Bir kâbus maddesi olarak, misafir çocukları! Başka bir gezegene savaş açsak, asker olarak bunları yollayabiliriz. Etrafta gereksiz yere koşturmaları, fazla enerjiden nereye çarpacaklarını şaşırmaları, sürekli çişlerinin gelmesiyle annelerini delirtirler. Kadıncağız da bu susmak bilmez veletleri susturmanın çaresini ne hikmetse bende arar: “Ablası ya bi bilgisayarını ver de oynasın şu çocuk.” Düşüncesi bile alnımda damar kabarttı.

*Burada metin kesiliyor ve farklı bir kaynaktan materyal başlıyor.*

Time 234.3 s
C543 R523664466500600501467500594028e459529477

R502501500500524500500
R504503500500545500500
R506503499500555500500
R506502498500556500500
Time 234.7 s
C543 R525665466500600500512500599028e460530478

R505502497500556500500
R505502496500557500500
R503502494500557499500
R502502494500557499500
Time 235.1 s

Laptop’u balkondan aşağı atarak çocuklardan kurtulduk diyelim, akraba sorgularından kurtul bakalım kurtulabiliyorsan. Bir de böyle aşağılar gibi soruyorlar ya beni deli ediyorlar. Sanki kendisi okulu birincilikle bitirdi, profesör oldu, üstüne dünya güzellik yarışması birincisi olan kızla evlendi, IQ’su yüksek bebeler yapmış gibi: “Okulu ne yaptın? Bitmedi di mi hâlâ, ben diyeyim bu bitiremez okulu,” “Eee daha evlenmedin mi sen, valla evde kalacaksın kimse almayacak seni”, “İşi ne yaptın? Ne kadar maaş veriyorlardı sana, zam yapmayacaklar mı?” En son böyle bir sorgudan sinir krizi geçirerek kurtulmuştum. Şimdi bensiz her akraba yemeğinde, “Ayy aklını kaybetti kız, koca bulamadı diye oldu hep işte bunlar” diye konuşuluyor.

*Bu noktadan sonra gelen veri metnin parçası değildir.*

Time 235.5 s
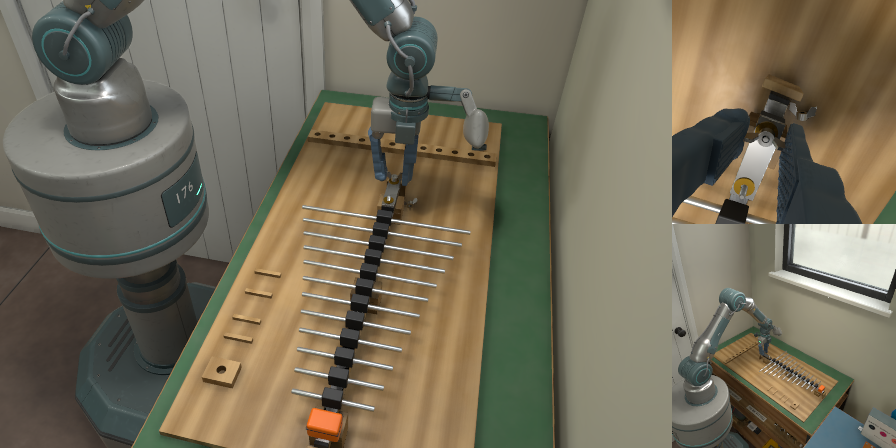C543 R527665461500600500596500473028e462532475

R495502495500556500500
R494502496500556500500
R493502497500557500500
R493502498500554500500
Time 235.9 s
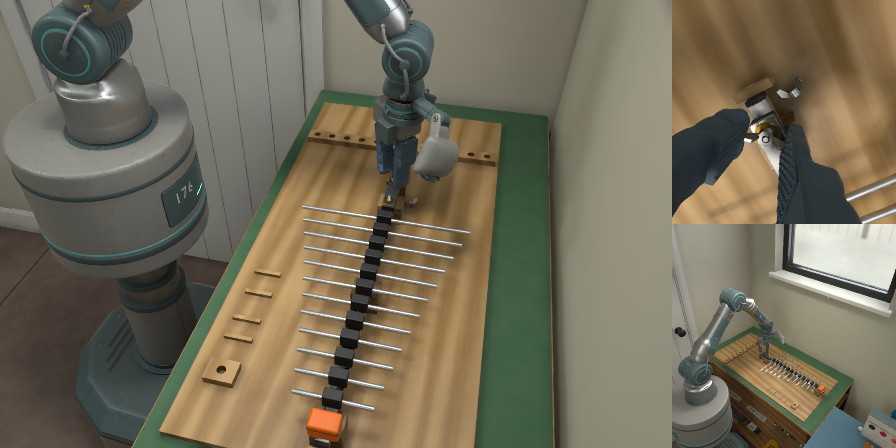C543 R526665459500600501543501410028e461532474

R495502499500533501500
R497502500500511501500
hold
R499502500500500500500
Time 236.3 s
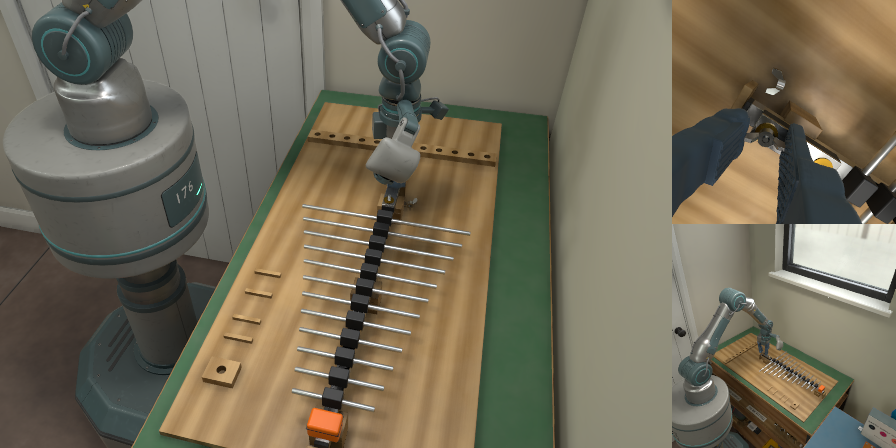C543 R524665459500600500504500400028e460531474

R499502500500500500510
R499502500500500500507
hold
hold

Bir de evin kadınlarına yardım etme olayı var. “Kızım bir odadan çık yüzünü görelim” diye bir giriyor olaya, sonra kurtar yakanı kurtarabilirsen. Yine yüzümü kimse görmüyor, mutfaktan çıkamıyorum çünkü. Bir de üstüne on senedir kocasından şikâyet edip, bir türlü boşanmayan yengemin dertlerini dinliyorum.
Hayatında ilk kez gördüğün uzaktan akrabayla yalnız kalma anı da korkunç. O sessizlik, ne konuşacağını bilememek, televizyonu mu açsam, odadan çıksam ayıp olur mu, burnumdan nefes verirken ıslık gibi bir şey çıkıyor onu duyuyor mu?

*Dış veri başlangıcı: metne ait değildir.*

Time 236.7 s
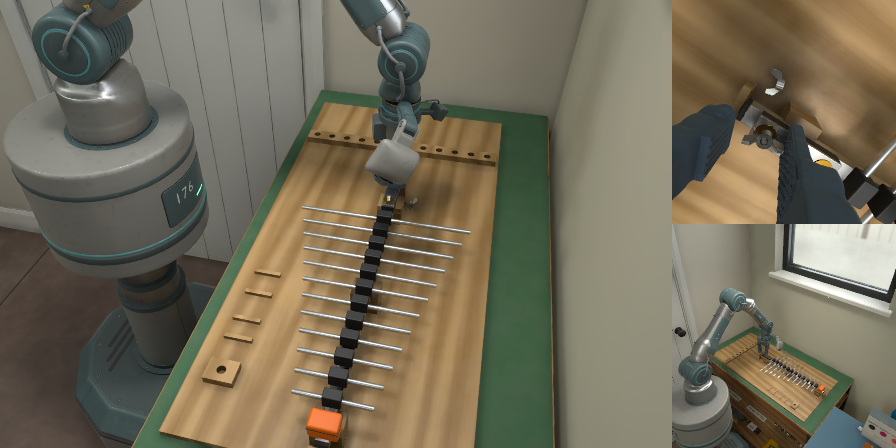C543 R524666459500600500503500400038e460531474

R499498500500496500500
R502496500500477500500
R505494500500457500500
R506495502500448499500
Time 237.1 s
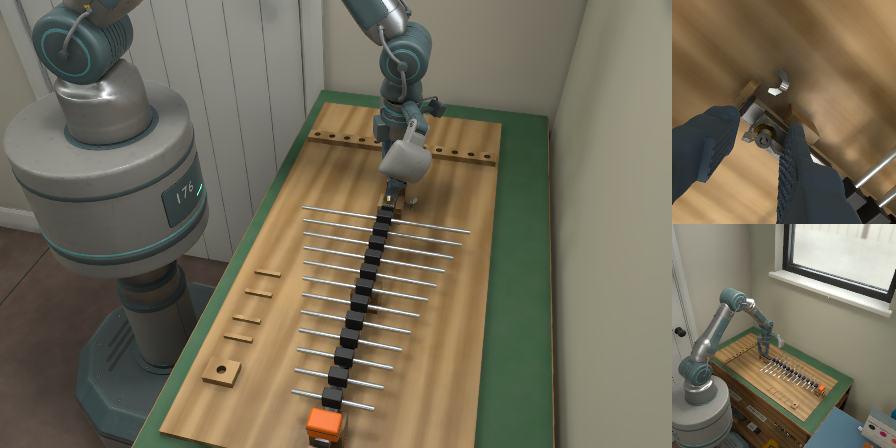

“Başını şu telefondan kaldır artık” tuzağı var ki off. Kafamı kaldırdığım an, o telefon halka açılır hale geliyor. “Şunu bi aç bakayım” diye biri başlıyor, emekli amcama twitter’ı anlatırken buluyorum kendimi.
Günlük bayram gezintisi bitip, babamın evde televizyon karşısında “Uyumuyorum ben” diye horlama saatlerine girdiğimiz sıralarda fırsat bu fırsat diye, “Ben Cansu’yla çıkıyorum” diyorum. Gözlerini belerte belerte bana bakıyor. Sanki Cansu’ya Nutella sürüp onu kırbaçlayacağımı söylemişim gibi bir kükreme!Üniversiteyi şehir dışında okumuşum, hatta üstüne iş-güç sahibi olmuşum. Hâlâ “Dışarı çıkıyorum” dediğim an aynı tepki!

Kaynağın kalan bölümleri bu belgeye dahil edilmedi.